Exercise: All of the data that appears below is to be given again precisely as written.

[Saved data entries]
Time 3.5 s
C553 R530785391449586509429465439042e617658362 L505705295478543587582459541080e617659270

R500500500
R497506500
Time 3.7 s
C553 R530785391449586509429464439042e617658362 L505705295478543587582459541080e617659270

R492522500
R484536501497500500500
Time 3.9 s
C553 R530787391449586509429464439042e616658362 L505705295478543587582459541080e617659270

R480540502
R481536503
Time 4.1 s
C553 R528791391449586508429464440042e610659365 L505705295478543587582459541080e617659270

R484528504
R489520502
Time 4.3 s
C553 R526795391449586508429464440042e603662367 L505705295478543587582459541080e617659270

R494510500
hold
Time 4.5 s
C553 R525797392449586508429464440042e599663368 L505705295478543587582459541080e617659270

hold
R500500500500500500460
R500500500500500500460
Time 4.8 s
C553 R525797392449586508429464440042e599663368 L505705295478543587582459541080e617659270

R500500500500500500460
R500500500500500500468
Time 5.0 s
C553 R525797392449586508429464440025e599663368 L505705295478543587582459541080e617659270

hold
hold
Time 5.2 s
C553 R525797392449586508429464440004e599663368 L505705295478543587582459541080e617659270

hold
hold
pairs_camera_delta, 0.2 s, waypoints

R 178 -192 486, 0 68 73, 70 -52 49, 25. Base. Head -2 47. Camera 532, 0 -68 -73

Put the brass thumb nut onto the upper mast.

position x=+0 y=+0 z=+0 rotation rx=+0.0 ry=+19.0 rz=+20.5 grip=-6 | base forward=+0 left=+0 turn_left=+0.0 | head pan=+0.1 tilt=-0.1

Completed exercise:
Time 3.5 s
C553 R530785391449586509429465439042e617658362 L505705295478543587582459541080e617659270

R500500500
R497506500
Time 3.7 s
C553 R530785391449586509429464439042e617658362 L505705295478543587582459541080e617659270

R492522500
R484536501497500500500
Time 3.9 s
C553 R530787391449586509429464439042e616658362 L505705295478543587582459541080e617659270

R480540502
R481536503
Time 4.1 s
C553 R528791391449586508429464440042e610659365 L505705295478543587582459541080e617659270

R484528504
R489520502
Time 4.3 s
C553 R526795391449586508429464440042e603662367 L505705295478543587582459541080e617659270

R494510500
hold
Time 4.5 s
C553 R525797392449586508429464440042e599663368 L505705295478543587582459541080e617659270

hold
R500500500500500500460
R500500500500500500460
Time 4.8 s
C553 R525797392449586508429464440042e599663368 L505705295478543587582459541080e617659270

R500500500500500500460
R500500500500500500468
Time 5.0 s
C553 R525797392449586508429464440025e599663368 L505705295478543587582459541080e617659270

hold
hold
Time 5.2 s
C553 R525797392449586508429464440004e599663368 L505705295478543587582459541080e617659270

hold
hold
pairs_camera_delta, 0.2 s, waypoints

R 178 -192 486, 0 68 73, 70 -52 49, 25. Base. Head -2 47. Camera 532, 0 -68 -73

Put the brass thumb nut onto the upper mast.

position x=+0 y=+0 z=+0 rotation rx=+0.0 ry=+19.0 rz=+20.5 grip=-6 | base forward=+0 left=+0 turn_left=+0.0 | head pan=+0.1 tilt=-0.1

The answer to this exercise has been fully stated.